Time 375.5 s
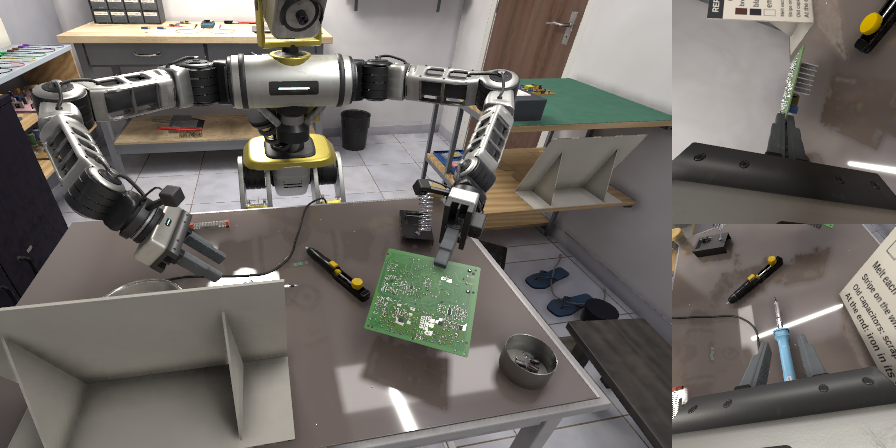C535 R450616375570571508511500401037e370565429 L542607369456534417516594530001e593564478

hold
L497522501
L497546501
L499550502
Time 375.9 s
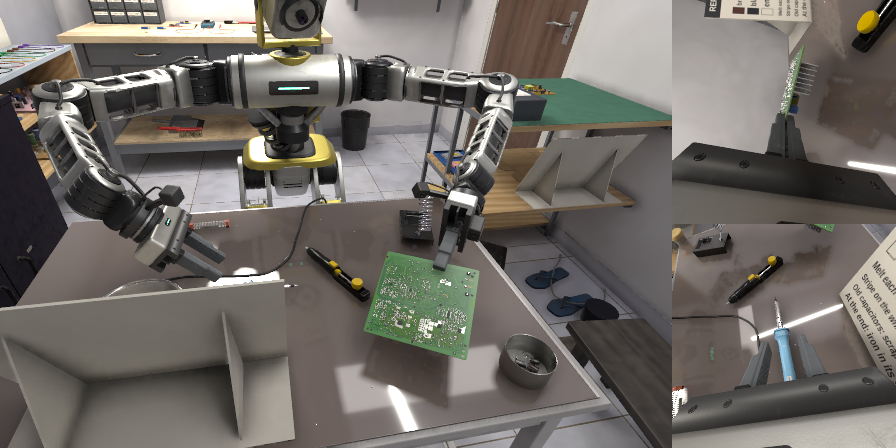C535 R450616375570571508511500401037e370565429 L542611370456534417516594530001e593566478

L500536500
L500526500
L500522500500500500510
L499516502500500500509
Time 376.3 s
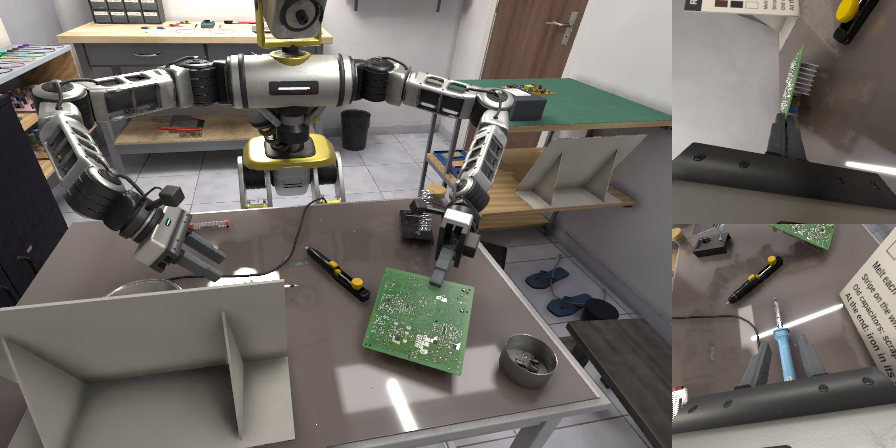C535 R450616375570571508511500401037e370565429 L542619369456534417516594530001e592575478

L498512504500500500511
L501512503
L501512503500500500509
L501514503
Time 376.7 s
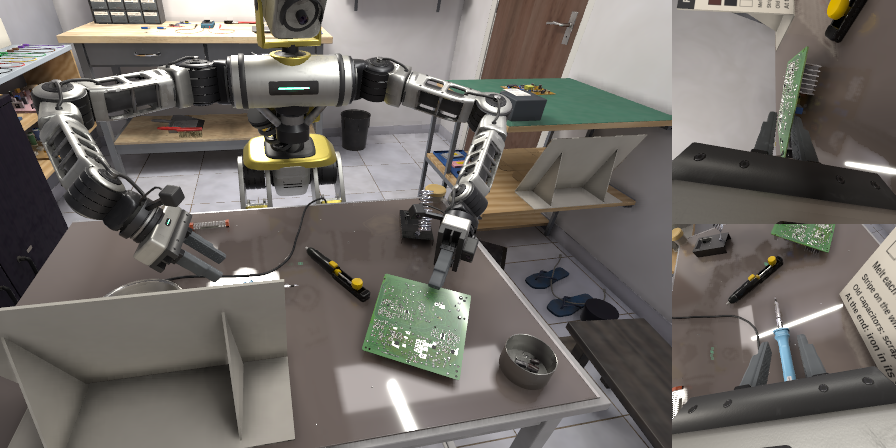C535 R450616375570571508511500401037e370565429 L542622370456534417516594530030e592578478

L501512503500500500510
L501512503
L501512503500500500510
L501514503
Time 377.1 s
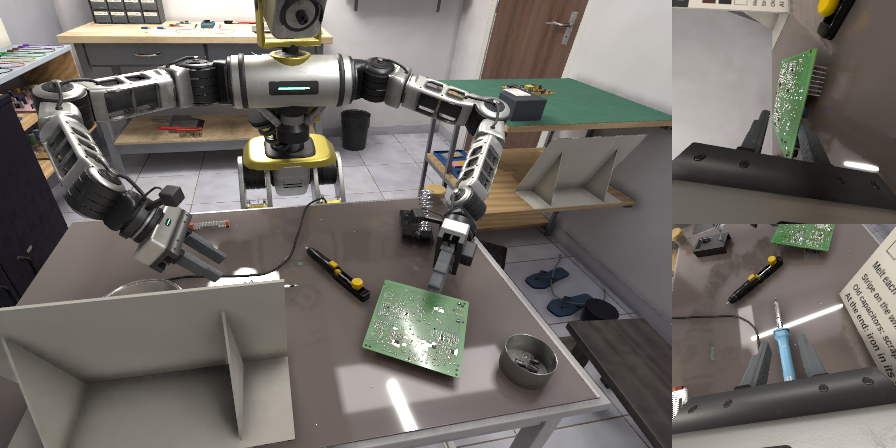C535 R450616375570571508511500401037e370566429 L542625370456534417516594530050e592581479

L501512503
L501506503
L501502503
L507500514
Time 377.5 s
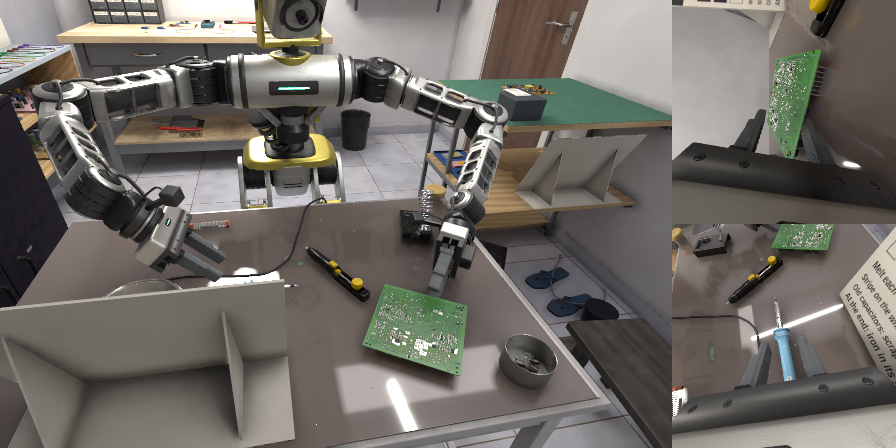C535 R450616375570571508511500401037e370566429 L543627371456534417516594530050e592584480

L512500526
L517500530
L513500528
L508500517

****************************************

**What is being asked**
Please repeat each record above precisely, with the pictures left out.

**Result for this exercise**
Time 375.5 s
C535 R450616375570571508511500401037e370565429 L542607369456534417516594530001e593564478

hold
L497522501
L497546501
L499550502
Time 375.9 s
C535 R450616375570571508511500401037e370565429 L542611370456534417516594530001e593566478

L500536500
L500526500
L500522500500500500510
L499516502500500500509
Time 376.3 s
C535 R450616375570571508511500401037e370565429 L542619369456534417516594530001e592575478

L498512504500500500511
L501512503
L501512503500500500509
L501514503
Time 376.7 s
C535 R450616375570571508511500401037e370565429 L542622370456534417516594530030e592578478

L501512503500500500510
L501512503
L501512503500500500510
L501514503
Time 377.1 s
C535 R450616375570571508511500401037e370566429 L542625370456534417516594530050e592581479

L501512503
L501506503
L501502503
L507500514
Time 377.5 s
C535 R450616375570571508511500401037e370566429 L543627371456534417516594530050e592584480

L512500526
L517500530
L513500528
L508500517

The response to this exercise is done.